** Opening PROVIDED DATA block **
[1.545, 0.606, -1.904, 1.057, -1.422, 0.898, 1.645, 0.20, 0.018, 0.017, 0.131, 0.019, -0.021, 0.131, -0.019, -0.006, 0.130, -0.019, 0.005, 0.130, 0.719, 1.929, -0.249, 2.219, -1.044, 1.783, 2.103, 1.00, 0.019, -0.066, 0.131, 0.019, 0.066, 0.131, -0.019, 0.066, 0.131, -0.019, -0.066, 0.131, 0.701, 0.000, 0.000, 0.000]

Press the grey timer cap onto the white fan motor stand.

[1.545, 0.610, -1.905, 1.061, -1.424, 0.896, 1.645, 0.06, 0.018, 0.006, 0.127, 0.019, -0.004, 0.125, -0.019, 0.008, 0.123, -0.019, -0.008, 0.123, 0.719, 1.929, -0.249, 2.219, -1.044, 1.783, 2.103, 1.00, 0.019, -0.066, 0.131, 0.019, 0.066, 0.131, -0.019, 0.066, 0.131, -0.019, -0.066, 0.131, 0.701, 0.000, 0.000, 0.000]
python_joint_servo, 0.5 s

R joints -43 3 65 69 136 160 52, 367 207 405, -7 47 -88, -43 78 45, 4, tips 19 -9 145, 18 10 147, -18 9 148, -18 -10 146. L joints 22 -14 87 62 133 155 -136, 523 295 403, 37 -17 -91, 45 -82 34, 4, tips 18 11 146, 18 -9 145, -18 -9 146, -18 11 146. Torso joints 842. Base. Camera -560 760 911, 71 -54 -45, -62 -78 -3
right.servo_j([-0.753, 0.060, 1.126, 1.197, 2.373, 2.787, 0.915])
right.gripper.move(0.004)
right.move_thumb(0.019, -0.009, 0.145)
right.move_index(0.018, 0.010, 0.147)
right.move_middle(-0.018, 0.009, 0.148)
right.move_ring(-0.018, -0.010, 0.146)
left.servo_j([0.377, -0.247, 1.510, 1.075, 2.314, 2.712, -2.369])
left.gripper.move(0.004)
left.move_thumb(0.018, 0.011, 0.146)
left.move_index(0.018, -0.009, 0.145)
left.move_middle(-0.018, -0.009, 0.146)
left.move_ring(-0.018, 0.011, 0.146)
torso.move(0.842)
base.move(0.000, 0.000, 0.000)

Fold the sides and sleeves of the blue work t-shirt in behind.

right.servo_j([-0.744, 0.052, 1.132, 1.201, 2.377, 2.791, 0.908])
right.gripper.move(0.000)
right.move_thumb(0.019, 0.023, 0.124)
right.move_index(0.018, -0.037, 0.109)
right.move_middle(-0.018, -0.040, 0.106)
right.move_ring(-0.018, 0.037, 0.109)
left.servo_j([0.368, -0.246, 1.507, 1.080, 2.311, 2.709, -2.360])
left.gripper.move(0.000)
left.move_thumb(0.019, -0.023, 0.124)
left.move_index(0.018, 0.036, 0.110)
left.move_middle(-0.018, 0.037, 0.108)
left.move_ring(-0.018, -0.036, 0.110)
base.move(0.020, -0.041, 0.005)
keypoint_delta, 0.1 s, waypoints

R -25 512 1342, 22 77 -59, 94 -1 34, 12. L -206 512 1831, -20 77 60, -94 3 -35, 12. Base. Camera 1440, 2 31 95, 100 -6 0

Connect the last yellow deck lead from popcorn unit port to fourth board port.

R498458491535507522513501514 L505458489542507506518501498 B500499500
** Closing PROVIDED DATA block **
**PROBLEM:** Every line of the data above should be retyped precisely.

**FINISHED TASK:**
[1.545, 0.606, -1.904, 1.057, -1.422, 0.898, 1.645, 0.20, 0.018, 0.017, 0.131, 0.019, -0.021, 0.131, -0.019, -0.006, 0.130, -0.019, 0.005, 0.130, 0.719, 1.929, -0.249, 2.219, -1.044, 1.783, 2.103, 1.00, 0.019, -0.066, 0.131, 0.019, 0.066, 0.131, -0.019, 0.066, 0.131, -0.019, -0.066, 0.131, 0.701, 0.000, 0.000, 0.000]

Press the grey timer cap onto the white fan motor stand.

[1.545, 0.610, -1.905, 1.061, -1.424, 0.896, 1.645, 0.06, 0.018, 0.006, 0.127, 0.019, -0.004, 0.125, -0.019, 0.008, 0.123, -0.019, -0.008, 0.123, 0.719, 1.929, -0.249, 2.219, -1.044, 1.783, 2.103, 1.00, 0.019, -0.066, 0.131, 0.019, 0.066, 0.131, -0.019, 0.066, 0.131, -0.019, -0.066, 0.131, 0.701, 0.000, 0.000, 0.000]
python_joint_servo, 0.5 s

R joints -43 3 65 69 136 160 52, 367 207 405, -7 47 -88, -43 78 45, 4, tips 19 -9 145, 18 10 147, -18 9 148, -18 -10 146. L joints 22 -14 87 62 133 155 -136, 523 295 403, 37 -17 -91, 45 -82 34, 4, tips 18 11 146, 18 -9 145, -18 -9 146, -18 11 146. Torso joints 842. Base. Camera -560 760 911, 71 -54 -45, -62 -78 -3
right.servo_j([-0.753, 0.060, 1.126, 1.197, 2.373, 2.787, 0.915])
right.gripper.move(0.004)
right.move_thumb(0.019, -0.009, 0.145)
right.move_index(0.018, 0.010, 0.147)
right.move_middle(-0.018, 0.009, 0.148)
right.move_ring(-0.018, -0.010, 0.146)
left.servo_j([0.377, -0.247, 1.510, 1.075, 2.314, 2.712, -2.369])
left.gripper.move(0.004)
left.move_thumb(0.018, 0.011, 0.146)
left.move_index(0.018, -0.009, 0.145)
left.move_middle(-0.018, -0.009, 0.146)
left.move_ring(-0.018, 0.011, 0.146)
torso.move(0.842)
base.move(0.000, 0.000, 0.000)

Fold the sides and sleeves of the blue work t-shirt in behind.

right.servo_j([-0.744, 0.052, 1.132, 1.201, 2.377, 2.791, 0.908])
right.gripper.move(0.000)
right.move_thumb(0.019, 0.023, 0.124)
right.move_index(0.018, -0.037, 0.109)
right.move_middle(-0.018, -0.040, 0.106)
right.move_ring(-0.018, 0.037, 0.109)
left.servo_j([0.368, -0.246, 1.507, 1.080, 2.311, 2.709, -2.360])
left.gripper.move(0.000)
left.move_thumb(0.019, -0.023, 0.124)
left.move_index(0.018, 0.036, 0.110)
left.move_middle(-0.018, 0.037, 0.108)
left.move_ring(-0.018, -0.036, 0.110)
base.move(0.020, -0.041, 0.005)
keypoint_delta, 0.1 s, waypoints

R -25 512 1342, 22 77 -59, 94 -1 34, 12. L -206 512 1831, -20 77 60, -94 3 -35, 12. Base. Camera 1440, 2 31 95, 100 -6 0

Connect the last yellow deck lead from popcorn unit port to fourth board port.

R498458491535507522513501514 L505458489542507506518501498 B500499500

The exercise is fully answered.